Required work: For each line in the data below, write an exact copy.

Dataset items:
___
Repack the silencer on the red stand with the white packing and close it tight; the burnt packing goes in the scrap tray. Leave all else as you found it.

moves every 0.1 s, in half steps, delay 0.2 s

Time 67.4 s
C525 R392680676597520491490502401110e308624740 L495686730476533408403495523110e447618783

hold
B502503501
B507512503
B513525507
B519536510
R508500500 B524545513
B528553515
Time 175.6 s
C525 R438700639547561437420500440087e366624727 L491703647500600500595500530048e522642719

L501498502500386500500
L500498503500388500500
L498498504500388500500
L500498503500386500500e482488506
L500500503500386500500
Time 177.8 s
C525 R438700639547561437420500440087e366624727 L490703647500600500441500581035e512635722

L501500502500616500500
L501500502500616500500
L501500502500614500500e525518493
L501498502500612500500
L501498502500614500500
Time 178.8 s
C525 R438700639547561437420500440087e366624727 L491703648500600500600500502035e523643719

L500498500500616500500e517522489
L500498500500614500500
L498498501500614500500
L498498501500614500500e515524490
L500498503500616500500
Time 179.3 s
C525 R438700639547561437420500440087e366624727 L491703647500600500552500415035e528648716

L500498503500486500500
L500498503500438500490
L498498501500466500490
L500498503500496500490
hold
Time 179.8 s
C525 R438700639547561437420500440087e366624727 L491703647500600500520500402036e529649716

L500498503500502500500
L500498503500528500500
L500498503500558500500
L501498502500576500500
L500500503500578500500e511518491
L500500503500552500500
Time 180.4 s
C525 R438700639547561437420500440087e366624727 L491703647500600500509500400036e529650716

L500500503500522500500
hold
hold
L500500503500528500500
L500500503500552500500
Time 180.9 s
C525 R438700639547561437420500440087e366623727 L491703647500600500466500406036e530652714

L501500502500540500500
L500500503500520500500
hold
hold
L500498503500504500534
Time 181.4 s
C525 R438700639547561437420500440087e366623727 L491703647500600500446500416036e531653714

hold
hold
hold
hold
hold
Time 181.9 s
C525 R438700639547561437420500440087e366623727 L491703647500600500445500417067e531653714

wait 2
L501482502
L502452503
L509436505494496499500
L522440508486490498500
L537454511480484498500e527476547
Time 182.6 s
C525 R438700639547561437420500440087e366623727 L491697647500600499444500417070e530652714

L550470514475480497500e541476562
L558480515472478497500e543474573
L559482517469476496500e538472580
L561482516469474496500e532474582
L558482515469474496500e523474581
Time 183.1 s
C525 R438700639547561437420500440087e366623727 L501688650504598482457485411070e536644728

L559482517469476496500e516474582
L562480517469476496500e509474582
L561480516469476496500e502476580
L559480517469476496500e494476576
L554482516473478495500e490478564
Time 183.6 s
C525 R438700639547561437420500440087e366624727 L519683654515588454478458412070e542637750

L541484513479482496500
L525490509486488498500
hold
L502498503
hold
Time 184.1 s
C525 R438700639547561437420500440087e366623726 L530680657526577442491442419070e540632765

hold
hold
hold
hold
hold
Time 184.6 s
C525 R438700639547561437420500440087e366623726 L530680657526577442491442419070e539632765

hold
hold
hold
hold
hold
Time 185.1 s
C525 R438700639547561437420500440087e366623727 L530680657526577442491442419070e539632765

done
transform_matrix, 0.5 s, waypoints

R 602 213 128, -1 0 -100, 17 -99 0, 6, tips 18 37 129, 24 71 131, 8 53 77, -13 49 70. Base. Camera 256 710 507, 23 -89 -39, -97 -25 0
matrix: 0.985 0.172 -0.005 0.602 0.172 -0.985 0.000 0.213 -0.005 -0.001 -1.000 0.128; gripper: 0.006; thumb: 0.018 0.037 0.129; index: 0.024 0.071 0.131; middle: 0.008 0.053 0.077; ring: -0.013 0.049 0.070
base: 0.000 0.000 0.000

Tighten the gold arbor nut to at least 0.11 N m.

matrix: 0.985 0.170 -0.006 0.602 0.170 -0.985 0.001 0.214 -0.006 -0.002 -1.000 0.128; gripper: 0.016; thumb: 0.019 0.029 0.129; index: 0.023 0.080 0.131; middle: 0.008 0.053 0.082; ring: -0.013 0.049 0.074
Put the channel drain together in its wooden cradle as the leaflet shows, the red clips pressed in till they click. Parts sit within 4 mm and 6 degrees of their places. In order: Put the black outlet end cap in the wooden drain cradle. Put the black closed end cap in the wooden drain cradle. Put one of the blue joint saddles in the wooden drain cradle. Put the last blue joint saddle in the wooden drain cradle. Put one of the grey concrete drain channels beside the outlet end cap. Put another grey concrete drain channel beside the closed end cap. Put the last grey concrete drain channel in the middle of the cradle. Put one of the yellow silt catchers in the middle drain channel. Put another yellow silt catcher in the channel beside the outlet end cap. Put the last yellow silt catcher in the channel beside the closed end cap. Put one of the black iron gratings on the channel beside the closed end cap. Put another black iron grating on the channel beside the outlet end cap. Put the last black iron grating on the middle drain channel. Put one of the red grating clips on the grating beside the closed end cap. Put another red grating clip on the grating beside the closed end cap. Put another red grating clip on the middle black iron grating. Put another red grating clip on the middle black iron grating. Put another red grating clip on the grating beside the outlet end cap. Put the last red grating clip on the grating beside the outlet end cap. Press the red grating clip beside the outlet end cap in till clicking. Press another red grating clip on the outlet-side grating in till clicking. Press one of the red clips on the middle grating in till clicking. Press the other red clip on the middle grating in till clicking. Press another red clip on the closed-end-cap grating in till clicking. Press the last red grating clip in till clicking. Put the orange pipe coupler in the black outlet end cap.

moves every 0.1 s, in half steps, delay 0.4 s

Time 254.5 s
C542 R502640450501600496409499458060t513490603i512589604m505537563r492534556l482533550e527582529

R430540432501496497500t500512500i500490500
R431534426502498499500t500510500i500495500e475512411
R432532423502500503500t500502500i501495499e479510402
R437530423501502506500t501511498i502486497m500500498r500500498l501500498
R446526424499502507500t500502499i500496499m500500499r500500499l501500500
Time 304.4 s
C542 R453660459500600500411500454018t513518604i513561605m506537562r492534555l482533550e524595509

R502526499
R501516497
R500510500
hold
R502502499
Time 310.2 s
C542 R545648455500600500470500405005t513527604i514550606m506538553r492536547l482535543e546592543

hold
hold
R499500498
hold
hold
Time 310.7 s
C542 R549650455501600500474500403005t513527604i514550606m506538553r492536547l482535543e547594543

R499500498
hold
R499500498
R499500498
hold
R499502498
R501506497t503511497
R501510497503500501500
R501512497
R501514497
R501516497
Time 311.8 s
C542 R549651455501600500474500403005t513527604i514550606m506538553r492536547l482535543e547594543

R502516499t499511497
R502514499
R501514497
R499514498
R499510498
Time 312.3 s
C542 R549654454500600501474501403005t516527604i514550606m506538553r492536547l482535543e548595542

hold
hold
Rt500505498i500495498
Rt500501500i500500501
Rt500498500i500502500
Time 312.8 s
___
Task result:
Repack the silencer on the red stand with the white packing and close it tight; the burnt packing goes in the scrap tray. Leave all else as you found it.

moves every 0.1 s, in half steps, delay 0.2 s

Time 67.4 s
C525 R392680676597520491490502401110e308624740 L495686730476533408403495523110e447618783

hold
B502503501
B507512503
B513525507
B519536510
R508500500 B524545513
B528553515
Time 175.6 s
C525 R438700639547561437420500440087e366624727 L491703647500600500595500530048e522642719

L501498502500386500500
L500498503500388500500
L498498504500388500500
L500498503500386500500e482488506
L500500503500386500500
Time 177.8 s
C525 R438700639547561437420500440087e366624727 L490703647500600500441500581035e512635722

L501500502500616500500
L501500502500616500500
L501500502500614500500e525518493
L501498502500612500500
L501498502500614500500
Time 178.8 s
C525 R438700639547561437420500440087e366624727 L491703648500600500600500502035e523643719

L500498500500616500500e517522489
L500498500500614500500
L498498501500614500500
L498498501500614500500e515524490
L500498503500616500500
Time 179.3 s
C525 R438700639547561437420500440087e366624727 L491703647500600500552500415035e528648716

L500498503500486500500
L500498503500438500490
L498498501500466500490
L500498503500496500490
hold
Time 179.8 s
C525 R438700639547561437420500440087e366624727 L491703647500600500520500402036e529649716

L500498503500502500500
L500498503500528500500
L500498503500558500500
L501498502500576500500
L500500503500578500500e511518491
L500500503500552500500
Time 180.4 s
C525 R438700639547561437420500440087e366624727 L491703647500600500509500400036e529650716

L500500503500522500500
hold
hold
L500500503500528500500
L500500503500552500500
Time 180.9 s
C525 R438700639547561437420500440087e366623727 L491703647500600500466500406036e530652714

L501500502500540500500
L500500503500520500500
hold
hold
L500498503500504500534
Time 181.4 s
C525 R438700639547561437420500440087e366623727 L491703647500600500446500416036e531653714

hold
hold
hold
hold
hold
Time 181.9 s
C525 R438700639547561437420500440087e366623727 L491703647500600500445500417067e531653714

wait 2
L501482502
L502452503
L509436505494496499500
L522440508486490498500
L537454511480484498500e527476547
Time 182.6 s
C525 R438700639547561437420500440087e366623727 L491697647500600499444500417070e530652714

L550470514475480497500e541476562
L558480515472478497500e543474573
L559482517469476496500e538472580
L561482516469474496500e532474582
L558482515469474496500e523474581
Time 183.1 s
C525 R438700639547561437420500440087e366623727 L501688650504598482457485411070e536644728

L559482517469476496500e516474582
L562480517469476496500e509474582
L561480516469476496500e502476580
L559480517469476496500e494476576
L554482516473478495500e490478564
Time 183.6 s
C525 R438700639547561437420500440087e366624727 L519683654515588454478458412070e542637750

L541484513479482496500
L525490509486488498500
hold
L502498503
hold
Time 184.1 s
C525 R438700639547561437420500440087e366623726 L530680657526577442491442419070e540632765

hold
hold
hold
hold
hold
Time 184.6 s
C525 R438700639547561437420500440087e366623726 L530680657526577442491442419070e539632765

hold
hold
hold
hold
hold
Time 185.1 s
C525 R438700639547561437420500440087e366623727 L530680657526577442491442419070e539632765

done
transform_matrix, 0.5 s, waypoints

R 602 213 128, -1 0 -100, 17 -99 0, 6, tips 18 37 129, 24 71 131, 8 53 77, -13 49 70. Base. Camera 256 710 507, 23 -89 -39, -97 -25 0
matrix: 0.985 0.172 -0.005 0.602 0.172 -0.985 0.000 0.213 -0.005 -0.001 -1.000 0.128; gripper: 0.006; thumb: 0.018 0.037 0.129; index: 0.024 0.071 0.131; middle: 0.008 0.053 0.077; ring: -0.013 0.049 0.070
base: 0.000 0.000 0.000

Tighten the gold arbor nut to at least 0.11 N m.

matrix: 0.985 0.170 -0.006 0.602 0.170 -0.985 0.001 0.214 -0.006 -0.002 -1.000 0.128; gripper: 0.016; thumb: 0.019 0.029 0.129; index: 0.023 0.080 0.131; middle: 0.008 0.053 0.082; ring: -0.013 0.049 0.074
Put the channel drain together in its wooden cradle as the leaflet shows, the red clips pressed in till they click. Parts sit within 4 mm and 6 degrees of their places. In order: Put the black outlet end cap in the wooden drain cradle. Put the black closed end cap in the wooden drain cradle. Put one of the blue joint saddles in the wooden drain cradle. Put the last blue joint saddle in the wooden drain cradle. Put one of the grey concrete drain channels beside the outlet end cap. Put another grey concrete drain channel beside the closed end cap. Put the last grey concrete drain channel in the middle of the cradle. Put one of the yellow silt catchers in the middle drain channel. Put another yellow silt catcher in the channel beside the outlet end cap. Put the last yellow silt catcher in the channel beside the closed end cap. Put one of the black iron gratings on the channel beside the closed end cap. Put another black iron grating on the channel beside the outlet end cap. Put the last black iron grating on the middle drain channel. Put one of the red grating clips on the grating beside the closed end cap. Put another red grating clip on the grating beside the closed end cap. Put another red grating clip on the middle black iron grating. Put another red grating clip on the middle black iron grating. Put another red grating clip on the grating beside the outlet end cap. Put the last red grating clip on the grating beside the outlet end cap. Press the red grating clip beside the outlet end cap in till clicking. Press another red grating clip on the outlet-side grating in till clicking. Press one of the red clips on the middle grating in till clicking. Press the other red clip on the middle grating in till clicking. Press another red clip on the closed-end-cap grating in till clicking. Press the last red grating clip in till clicking. Put the orange pipe coupler in the black outlet end cap.

moves every 0.1 s, in half steps, delay 0.4 s

Time 254.5 s
C542 R502640450501600496409499458060t513490603i512589604m505537563r492534556l482533550e527582529

R430540432501496497500t500512500i500490500
R431534426502498499500t500510500i500495500e475512411
R432532423502500503500t500502500i501495499e479510402
R437530423501502506500t501511498i502486497m500500498r500500498l501500498
R446526424499502507500t500502499i500496499m500500499r500500499l501500500
Time 304.4 s
C542 R453660459500600500411500454018t513518604i513561605m506537562r492534555l482533550e524595509

R502526499
R501516497
R500510500
hold
R502502499
Time 310.2 s
C542 R545648455500600500470500405005t513527604i514550606m506538553r492536547l482535543e546592543

hold
hold
R499500498
hold
hold
Time 310.7 s
C542 R549650455501600500474500403005t513527604i514550606m506538553r492536547l482535543e547594543

R499500498
hold
R499500498
R499500498
hold
R499502498
R501506497t503511497
R501510497503500501500
R501512497
R501514497
R501516497
Time 311.8 s
C542 R549651455501600500474500403005t513527604i514550606m506538553r492536547l482535543e547594543

R502516499t499511497
R502514499
R501514497
R499514498
R499510498
Time 312.3 s
C542 R549654454500600501474501403005t516527604i514550606m506538553r492536547l482535543e548595542

hold
hold
Rt500505498i500495498
Rt500501500i500500501
Rt500498500i500502500
Time 312.8 s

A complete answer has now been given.